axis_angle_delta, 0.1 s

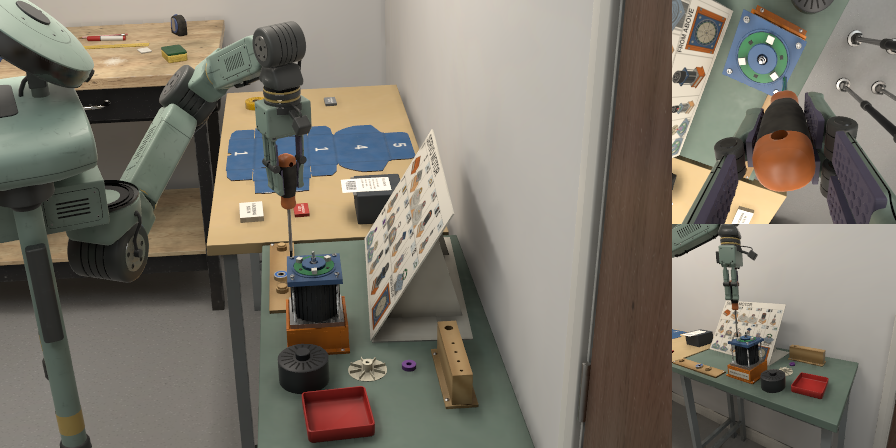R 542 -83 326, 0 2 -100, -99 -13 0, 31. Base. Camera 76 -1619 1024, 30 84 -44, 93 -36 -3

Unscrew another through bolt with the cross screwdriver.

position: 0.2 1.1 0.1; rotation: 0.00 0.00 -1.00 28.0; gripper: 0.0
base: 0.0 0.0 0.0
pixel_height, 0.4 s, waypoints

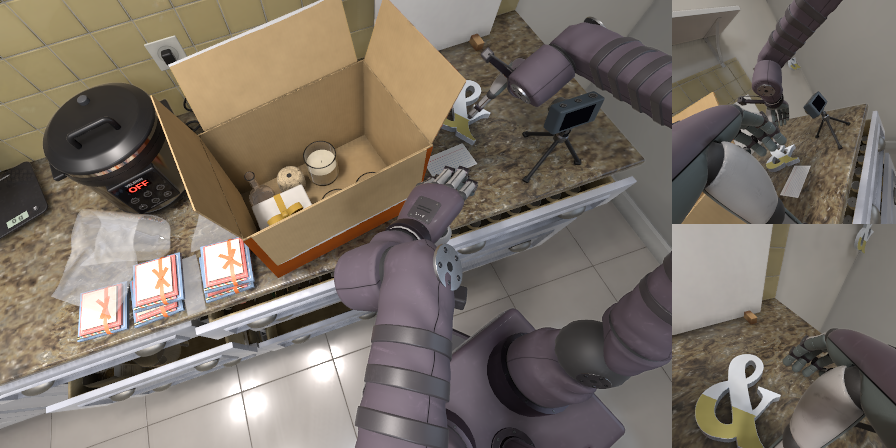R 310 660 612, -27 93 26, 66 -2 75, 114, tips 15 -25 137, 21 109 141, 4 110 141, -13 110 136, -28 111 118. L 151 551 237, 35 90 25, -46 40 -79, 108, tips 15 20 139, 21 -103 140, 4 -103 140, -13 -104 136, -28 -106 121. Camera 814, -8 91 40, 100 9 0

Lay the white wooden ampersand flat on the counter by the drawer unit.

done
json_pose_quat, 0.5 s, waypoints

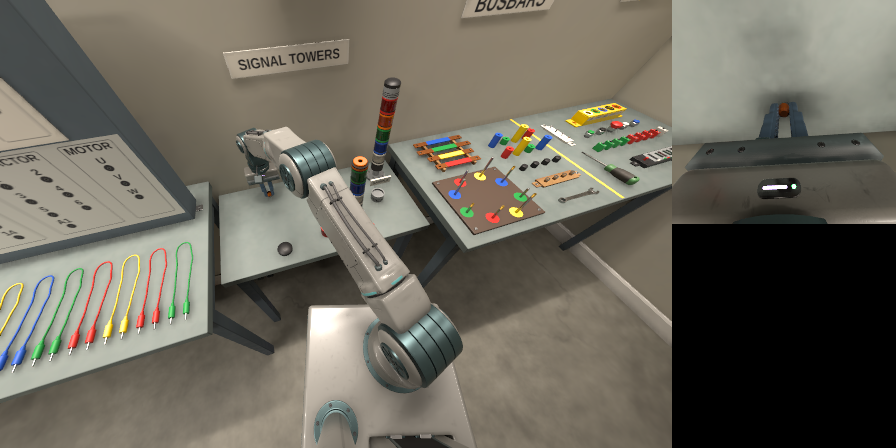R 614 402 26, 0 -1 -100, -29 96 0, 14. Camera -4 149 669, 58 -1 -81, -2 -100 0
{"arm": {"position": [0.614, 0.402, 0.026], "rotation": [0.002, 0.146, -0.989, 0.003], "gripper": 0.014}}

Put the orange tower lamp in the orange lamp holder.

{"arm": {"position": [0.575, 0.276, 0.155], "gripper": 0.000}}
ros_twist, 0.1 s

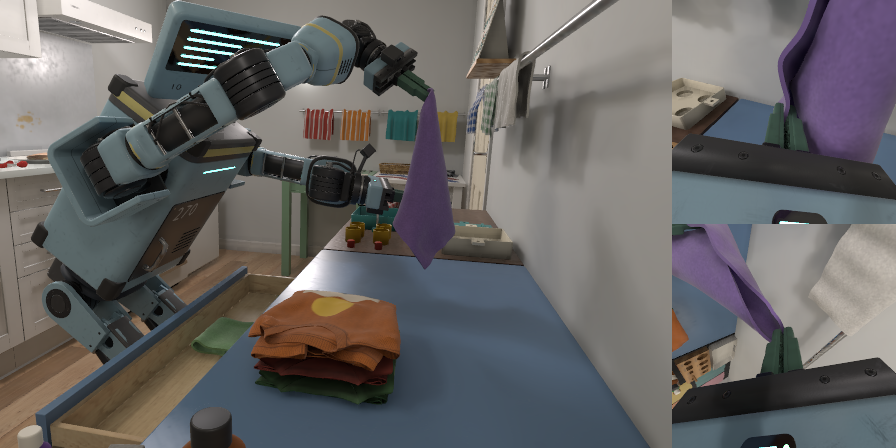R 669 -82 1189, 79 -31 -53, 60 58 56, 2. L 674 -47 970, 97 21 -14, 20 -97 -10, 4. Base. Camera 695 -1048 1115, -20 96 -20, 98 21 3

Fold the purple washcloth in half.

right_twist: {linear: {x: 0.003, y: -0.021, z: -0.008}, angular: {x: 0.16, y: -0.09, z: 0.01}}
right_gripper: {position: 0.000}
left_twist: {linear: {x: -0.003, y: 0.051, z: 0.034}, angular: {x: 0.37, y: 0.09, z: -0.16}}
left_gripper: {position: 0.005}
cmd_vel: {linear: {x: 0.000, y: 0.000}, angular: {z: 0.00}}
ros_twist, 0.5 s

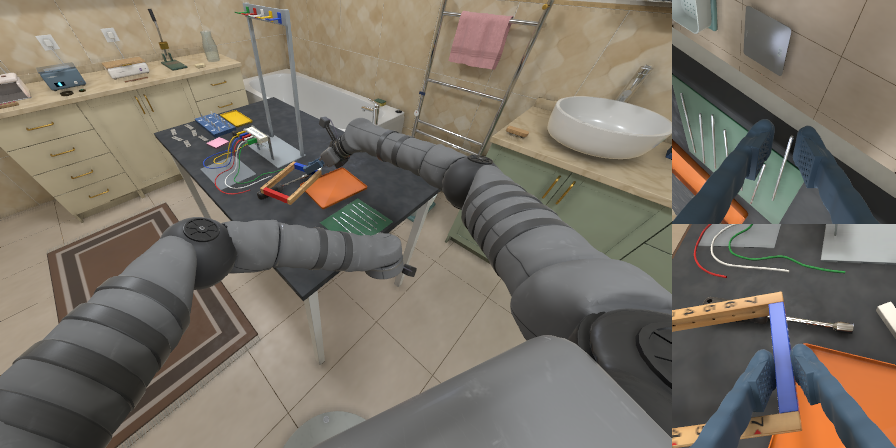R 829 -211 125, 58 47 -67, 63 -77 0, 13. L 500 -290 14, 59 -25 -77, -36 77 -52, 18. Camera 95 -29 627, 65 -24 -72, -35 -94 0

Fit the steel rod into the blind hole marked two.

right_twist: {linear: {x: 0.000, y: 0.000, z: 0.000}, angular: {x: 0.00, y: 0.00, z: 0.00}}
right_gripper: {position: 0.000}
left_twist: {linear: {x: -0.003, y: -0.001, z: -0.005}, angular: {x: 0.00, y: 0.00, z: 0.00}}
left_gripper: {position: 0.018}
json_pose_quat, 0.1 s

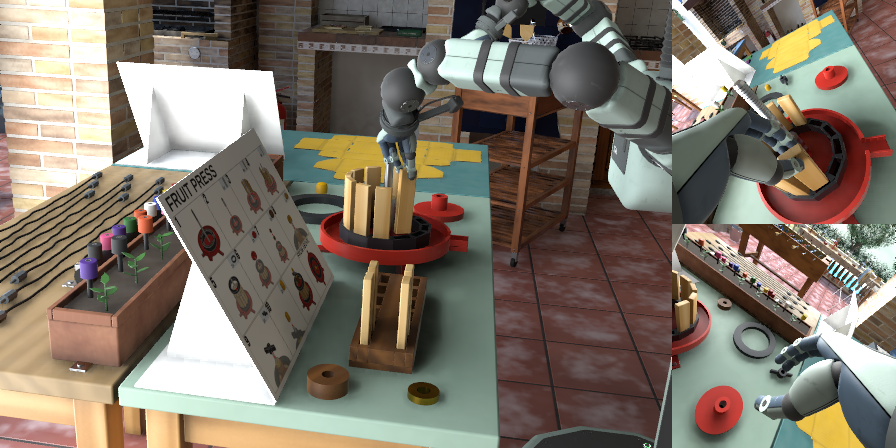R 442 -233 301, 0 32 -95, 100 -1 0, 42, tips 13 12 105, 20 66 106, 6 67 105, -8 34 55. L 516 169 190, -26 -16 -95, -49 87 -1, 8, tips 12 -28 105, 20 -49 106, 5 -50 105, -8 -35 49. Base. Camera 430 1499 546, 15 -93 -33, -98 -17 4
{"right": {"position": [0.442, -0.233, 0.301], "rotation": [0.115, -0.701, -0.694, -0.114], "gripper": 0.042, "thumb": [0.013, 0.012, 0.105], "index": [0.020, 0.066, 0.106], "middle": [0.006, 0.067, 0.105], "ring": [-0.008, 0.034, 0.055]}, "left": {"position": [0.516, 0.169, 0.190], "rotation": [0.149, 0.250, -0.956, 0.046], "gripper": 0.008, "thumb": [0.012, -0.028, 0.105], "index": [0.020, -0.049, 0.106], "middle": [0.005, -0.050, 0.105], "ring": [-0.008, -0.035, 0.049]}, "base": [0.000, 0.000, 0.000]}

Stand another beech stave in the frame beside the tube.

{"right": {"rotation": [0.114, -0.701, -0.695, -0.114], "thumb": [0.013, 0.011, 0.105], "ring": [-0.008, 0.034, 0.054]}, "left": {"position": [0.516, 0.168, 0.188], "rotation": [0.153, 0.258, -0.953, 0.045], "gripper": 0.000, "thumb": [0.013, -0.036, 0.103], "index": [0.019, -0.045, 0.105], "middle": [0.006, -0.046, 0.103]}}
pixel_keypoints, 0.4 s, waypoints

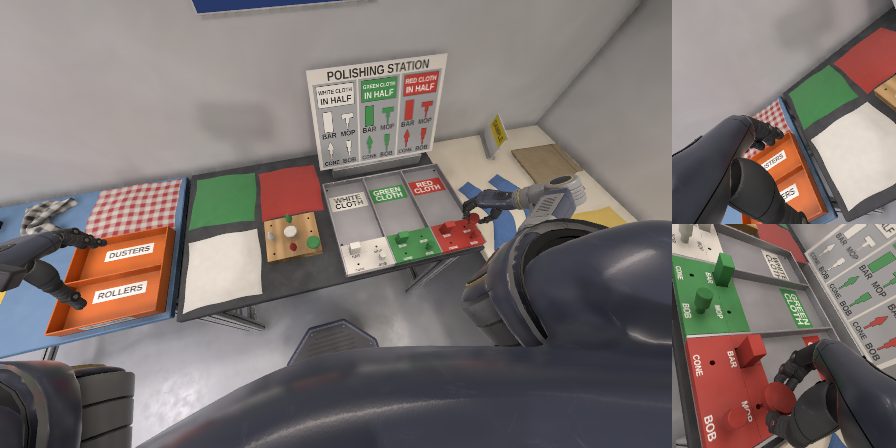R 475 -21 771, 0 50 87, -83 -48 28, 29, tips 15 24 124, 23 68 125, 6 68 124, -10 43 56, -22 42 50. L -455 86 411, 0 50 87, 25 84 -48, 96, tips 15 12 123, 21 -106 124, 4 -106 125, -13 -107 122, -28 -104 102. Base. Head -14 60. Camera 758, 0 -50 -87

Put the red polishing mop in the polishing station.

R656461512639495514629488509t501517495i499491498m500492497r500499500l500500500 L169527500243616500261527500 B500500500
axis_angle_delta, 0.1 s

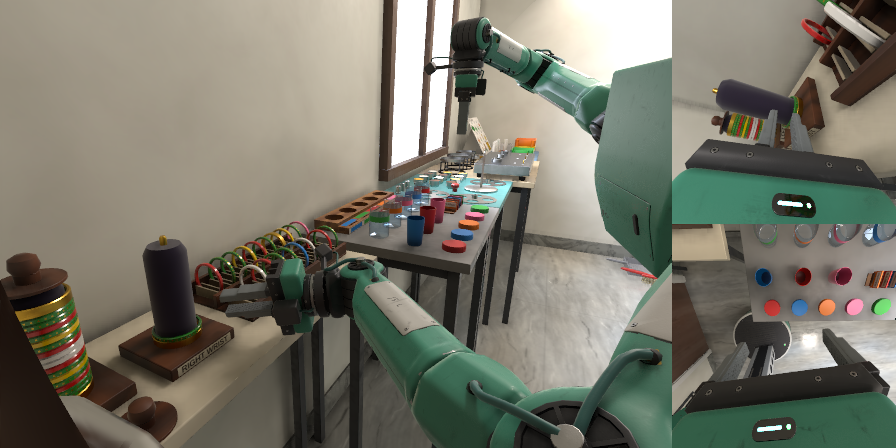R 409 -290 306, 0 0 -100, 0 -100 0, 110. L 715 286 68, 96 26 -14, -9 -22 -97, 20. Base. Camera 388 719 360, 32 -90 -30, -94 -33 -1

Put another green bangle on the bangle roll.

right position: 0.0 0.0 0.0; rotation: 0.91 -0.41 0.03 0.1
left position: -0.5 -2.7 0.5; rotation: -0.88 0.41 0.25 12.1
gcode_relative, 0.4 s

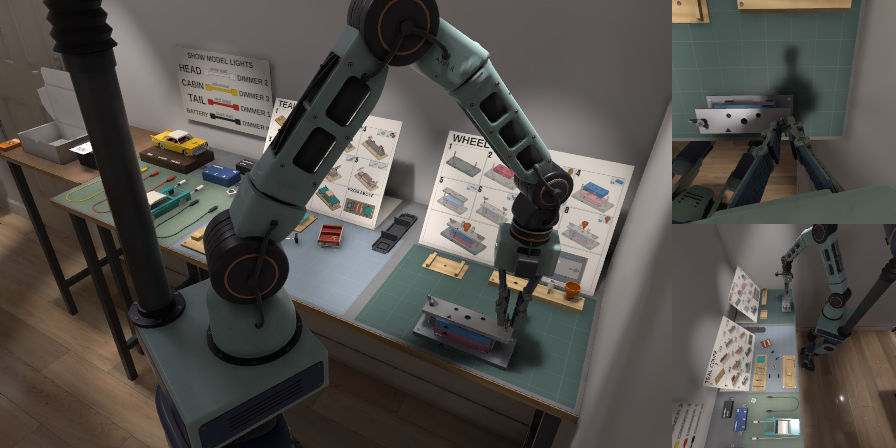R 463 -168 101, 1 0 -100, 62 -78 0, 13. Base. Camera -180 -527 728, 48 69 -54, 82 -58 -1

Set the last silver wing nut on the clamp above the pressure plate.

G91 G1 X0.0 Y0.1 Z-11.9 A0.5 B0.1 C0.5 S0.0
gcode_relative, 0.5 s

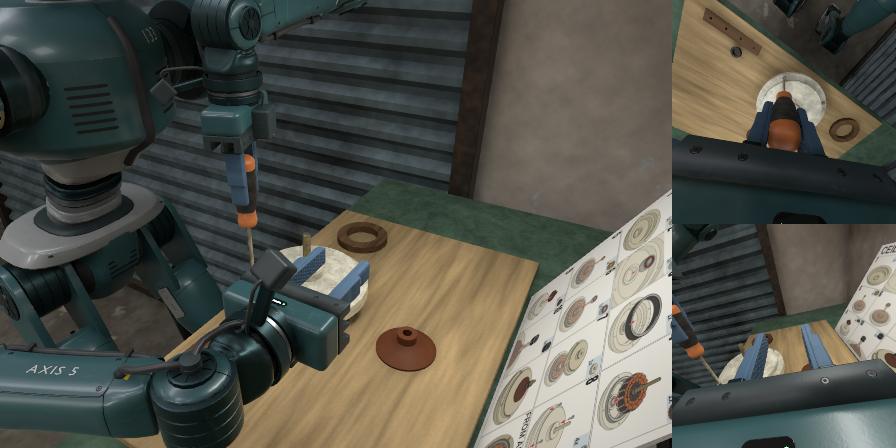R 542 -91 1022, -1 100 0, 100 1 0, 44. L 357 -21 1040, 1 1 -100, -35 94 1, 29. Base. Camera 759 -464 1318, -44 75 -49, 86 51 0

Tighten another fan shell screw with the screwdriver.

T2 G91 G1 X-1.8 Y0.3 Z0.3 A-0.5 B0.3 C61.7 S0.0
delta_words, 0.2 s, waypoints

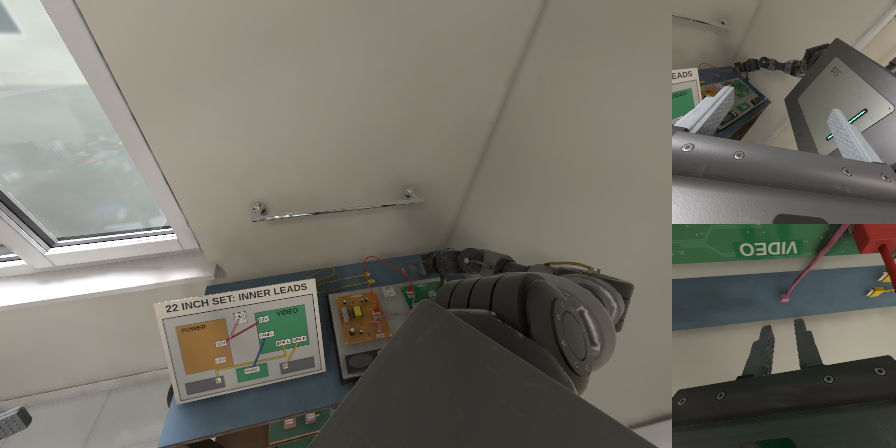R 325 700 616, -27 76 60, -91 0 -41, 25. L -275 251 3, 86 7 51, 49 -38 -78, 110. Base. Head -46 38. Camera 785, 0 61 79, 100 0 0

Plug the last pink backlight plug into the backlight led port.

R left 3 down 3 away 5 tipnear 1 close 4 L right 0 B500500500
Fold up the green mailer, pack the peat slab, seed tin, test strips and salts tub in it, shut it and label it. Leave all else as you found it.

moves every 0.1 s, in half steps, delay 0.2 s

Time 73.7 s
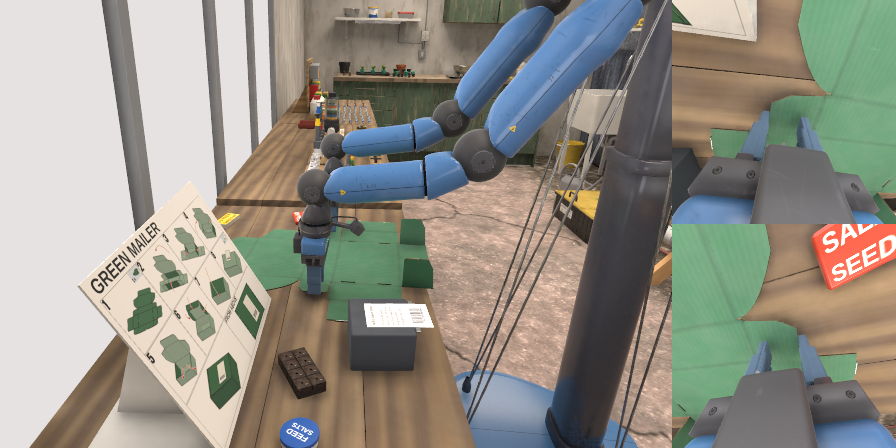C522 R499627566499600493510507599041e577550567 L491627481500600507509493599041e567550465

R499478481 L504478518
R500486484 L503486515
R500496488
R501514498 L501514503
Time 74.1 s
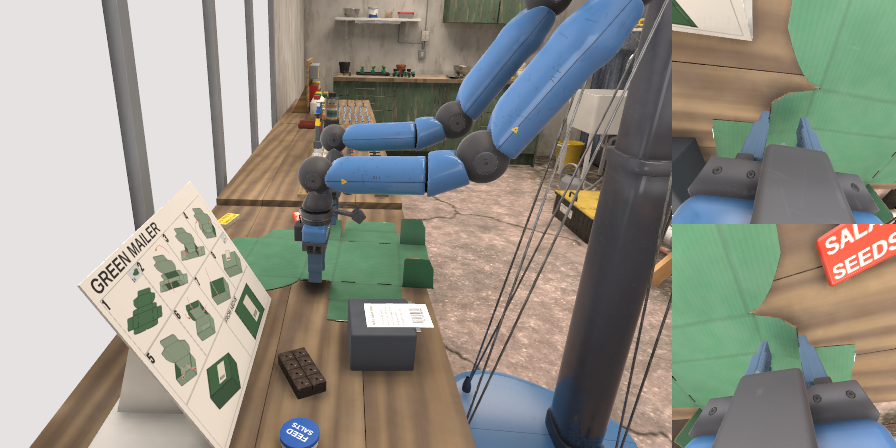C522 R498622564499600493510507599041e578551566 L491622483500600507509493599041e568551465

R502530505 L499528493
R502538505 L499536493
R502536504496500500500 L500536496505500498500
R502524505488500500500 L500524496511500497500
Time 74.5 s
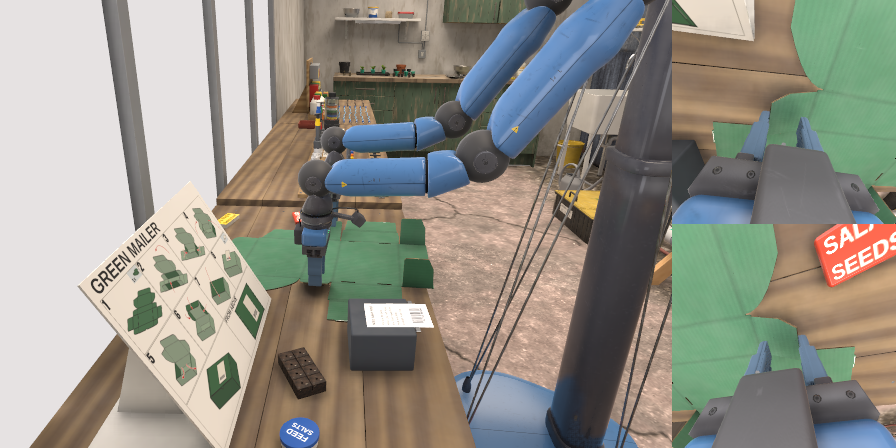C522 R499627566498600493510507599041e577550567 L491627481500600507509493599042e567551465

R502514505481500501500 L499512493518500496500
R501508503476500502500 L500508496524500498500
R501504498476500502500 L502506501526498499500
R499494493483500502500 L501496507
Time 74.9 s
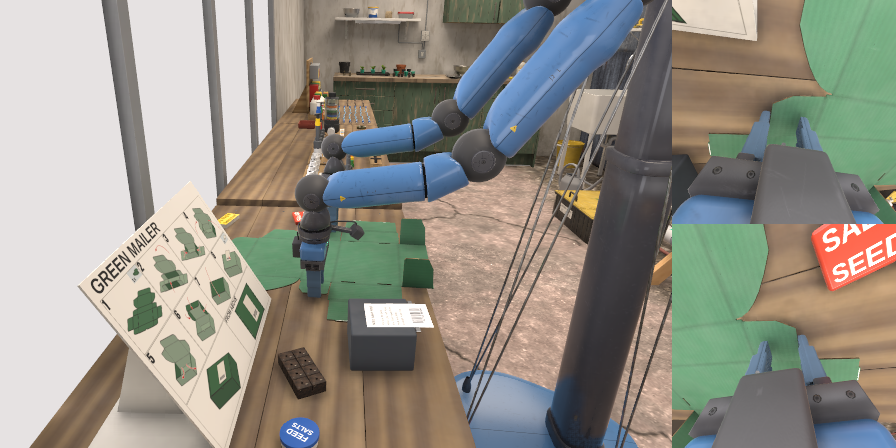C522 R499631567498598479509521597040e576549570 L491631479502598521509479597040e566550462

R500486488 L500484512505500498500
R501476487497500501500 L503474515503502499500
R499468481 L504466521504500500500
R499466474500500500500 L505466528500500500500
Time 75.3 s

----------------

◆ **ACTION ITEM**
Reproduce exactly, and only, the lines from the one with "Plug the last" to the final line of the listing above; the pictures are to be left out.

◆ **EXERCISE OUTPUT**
Plug the last pink backlight plug into the backlight led port.

R left 3 down 3 away 5 tipnear 1 close 4 L right 0 B500500500
Fold up the green mailer, pack the peat slab, seed tin, test strips and salts tub in it, shut it and label it. Leave all else as you found it.

moves every 0.1 s, in half steps, delay 0.2 s

Time 73.7 s
C522 R499627566499600493510507599041e577550567 L491627481500600507509493599041e567550465

R499478481 L504478518
R500486484 L503486515
R500496488
R501514498 L501514503
Time 74.1 s
C522 R498622564499600493510507599041e578551566 L491622483500600507509493599041e568551465

R502530505 L499528493
R502538505 L499536493
R502536504496500500500 L500536496505500498500
R502524505488500500500 L500524496511500497500
Time 74.5 s
C522 R499627566498600493510507599041e577550567 L491627481500600507509493599042e567551465

R502514505481500501500 L499512493518500496500
R501508503476500502500 L500508496524500498500
R501504498476500502500 L502506501526498499500
R499494493483500502500 L501496507
Time 74.9 s
C522 R499631567498598479509521597040e576549570 L491631479502598521509479597040e566550462

R500486488 L500484512505500498500
R501476487497500501500 L503474515503502499500
R499468481 L504466521504500500500
R499466474500500500500 L505466528500500500500
Time 75.3 s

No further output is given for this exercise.